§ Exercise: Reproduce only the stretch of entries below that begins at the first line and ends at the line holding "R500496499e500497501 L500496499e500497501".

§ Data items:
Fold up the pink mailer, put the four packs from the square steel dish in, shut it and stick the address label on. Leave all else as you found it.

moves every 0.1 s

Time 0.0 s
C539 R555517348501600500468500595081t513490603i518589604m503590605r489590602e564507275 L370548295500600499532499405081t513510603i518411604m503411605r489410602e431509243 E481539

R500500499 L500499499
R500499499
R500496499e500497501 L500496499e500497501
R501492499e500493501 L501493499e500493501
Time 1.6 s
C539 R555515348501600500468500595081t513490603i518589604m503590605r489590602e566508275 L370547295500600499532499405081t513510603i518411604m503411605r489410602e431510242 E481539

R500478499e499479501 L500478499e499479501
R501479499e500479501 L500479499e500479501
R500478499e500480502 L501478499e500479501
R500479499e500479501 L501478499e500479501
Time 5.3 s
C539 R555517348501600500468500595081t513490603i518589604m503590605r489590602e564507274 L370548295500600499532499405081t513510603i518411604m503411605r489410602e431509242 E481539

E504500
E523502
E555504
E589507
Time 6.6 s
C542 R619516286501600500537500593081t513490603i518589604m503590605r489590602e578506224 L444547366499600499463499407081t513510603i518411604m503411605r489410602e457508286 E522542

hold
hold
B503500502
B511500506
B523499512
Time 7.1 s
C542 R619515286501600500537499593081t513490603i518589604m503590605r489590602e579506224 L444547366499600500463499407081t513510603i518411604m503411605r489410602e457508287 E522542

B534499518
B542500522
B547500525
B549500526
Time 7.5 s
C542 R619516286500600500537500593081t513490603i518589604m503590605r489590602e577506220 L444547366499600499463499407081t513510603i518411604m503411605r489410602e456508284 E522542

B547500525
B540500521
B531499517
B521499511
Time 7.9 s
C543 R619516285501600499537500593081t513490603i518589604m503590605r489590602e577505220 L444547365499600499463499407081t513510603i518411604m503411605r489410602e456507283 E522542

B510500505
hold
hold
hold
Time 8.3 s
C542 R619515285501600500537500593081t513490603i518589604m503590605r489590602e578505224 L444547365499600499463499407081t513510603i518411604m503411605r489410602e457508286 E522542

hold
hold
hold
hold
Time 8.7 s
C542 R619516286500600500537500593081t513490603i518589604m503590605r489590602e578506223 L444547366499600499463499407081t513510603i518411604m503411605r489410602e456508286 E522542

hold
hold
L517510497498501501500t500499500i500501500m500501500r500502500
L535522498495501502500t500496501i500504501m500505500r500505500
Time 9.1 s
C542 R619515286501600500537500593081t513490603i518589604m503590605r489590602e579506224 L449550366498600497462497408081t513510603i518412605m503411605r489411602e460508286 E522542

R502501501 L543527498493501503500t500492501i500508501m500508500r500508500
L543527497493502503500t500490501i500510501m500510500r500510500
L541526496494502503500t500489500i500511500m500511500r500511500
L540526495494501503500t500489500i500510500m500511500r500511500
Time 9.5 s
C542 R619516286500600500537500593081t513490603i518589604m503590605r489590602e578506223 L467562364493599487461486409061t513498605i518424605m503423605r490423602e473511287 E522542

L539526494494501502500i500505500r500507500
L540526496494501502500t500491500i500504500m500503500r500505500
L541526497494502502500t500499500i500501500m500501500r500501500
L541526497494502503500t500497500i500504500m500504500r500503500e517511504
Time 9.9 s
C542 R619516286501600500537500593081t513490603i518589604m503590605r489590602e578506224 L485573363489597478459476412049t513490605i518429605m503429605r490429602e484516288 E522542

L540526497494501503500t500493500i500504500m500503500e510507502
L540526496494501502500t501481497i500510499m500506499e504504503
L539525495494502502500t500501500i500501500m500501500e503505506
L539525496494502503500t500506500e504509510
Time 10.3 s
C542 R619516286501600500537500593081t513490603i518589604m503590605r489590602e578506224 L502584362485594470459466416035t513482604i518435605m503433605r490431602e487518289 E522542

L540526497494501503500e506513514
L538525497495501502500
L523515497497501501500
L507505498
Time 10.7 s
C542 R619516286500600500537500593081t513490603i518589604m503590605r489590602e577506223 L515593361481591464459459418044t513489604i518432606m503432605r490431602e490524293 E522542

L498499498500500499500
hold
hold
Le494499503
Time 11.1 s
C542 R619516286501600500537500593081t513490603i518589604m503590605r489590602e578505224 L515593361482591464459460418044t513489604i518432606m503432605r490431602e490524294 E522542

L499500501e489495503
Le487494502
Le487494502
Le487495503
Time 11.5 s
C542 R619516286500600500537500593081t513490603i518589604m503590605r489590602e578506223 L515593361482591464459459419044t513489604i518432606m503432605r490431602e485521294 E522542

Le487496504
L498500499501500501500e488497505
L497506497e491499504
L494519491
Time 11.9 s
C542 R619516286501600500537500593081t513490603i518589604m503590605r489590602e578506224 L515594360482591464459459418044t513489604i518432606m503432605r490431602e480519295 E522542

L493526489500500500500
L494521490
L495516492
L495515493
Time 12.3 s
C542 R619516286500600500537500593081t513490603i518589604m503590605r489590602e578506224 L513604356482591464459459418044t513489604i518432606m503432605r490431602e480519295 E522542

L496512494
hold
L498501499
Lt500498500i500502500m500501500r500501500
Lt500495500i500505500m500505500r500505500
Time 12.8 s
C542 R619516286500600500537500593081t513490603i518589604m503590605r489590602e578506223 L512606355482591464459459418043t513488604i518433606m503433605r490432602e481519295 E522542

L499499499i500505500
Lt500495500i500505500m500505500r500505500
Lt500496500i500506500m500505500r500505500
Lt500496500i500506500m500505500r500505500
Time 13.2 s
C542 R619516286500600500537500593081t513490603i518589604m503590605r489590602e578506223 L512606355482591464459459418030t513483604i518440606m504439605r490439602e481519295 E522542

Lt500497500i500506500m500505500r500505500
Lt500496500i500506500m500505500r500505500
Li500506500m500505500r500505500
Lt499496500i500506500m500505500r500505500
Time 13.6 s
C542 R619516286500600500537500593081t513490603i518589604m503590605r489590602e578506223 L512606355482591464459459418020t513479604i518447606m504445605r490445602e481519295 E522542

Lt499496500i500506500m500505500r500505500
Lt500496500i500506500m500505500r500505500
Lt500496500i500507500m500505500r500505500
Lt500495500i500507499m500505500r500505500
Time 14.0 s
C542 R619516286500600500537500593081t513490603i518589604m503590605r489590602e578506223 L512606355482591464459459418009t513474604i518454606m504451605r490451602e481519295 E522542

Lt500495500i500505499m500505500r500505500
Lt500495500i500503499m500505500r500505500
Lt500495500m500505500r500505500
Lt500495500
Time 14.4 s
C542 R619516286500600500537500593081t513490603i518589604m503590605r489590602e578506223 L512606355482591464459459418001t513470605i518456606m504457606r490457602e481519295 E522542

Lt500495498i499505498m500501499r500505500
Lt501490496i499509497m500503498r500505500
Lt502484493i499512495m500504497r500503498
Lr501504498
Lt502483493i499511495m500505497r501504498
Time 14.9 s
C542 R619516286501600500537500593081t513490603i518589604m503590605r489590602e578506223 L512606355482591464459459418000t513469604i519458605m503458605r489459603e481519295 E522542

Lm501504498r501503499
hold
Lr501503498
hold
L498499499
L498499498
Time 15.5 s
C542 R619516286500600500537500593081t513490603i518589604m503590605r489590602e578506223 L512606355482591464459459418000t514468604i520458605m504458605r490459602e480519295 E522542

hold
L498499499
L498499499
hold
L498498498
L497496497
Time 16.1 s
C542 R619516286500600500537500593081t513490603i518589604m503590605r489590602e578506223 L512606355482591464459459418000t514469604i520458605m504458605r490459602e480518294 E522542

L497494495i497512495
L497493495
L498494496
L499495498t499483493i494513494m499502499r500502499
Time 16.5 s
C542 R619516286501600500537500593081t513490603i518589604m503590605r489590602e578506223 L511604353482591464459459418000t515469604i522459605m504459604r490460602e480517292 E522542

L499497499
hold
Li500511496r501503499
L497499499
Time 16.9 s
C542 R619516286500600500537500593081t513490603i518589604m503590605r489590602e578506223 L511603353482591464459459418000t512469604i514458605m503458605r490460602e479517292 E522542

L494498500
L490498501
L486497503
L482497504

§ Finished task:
Fold up the pink mailer, put the four packs from the square steel dish in, shut it and stick the address label on. Leave all else as you found it.

moves every 0.1 s

Time 0.0 s
C539 R555517348501600500468500595081t513490603i518589604m503590605r489590602e564507275 L370548295500600499532499405081t513510603i518411604m503411605r489410602e431509243 E481539

R500500499 L500499499
R500499499
R500496499e500497501 L500496499e500497501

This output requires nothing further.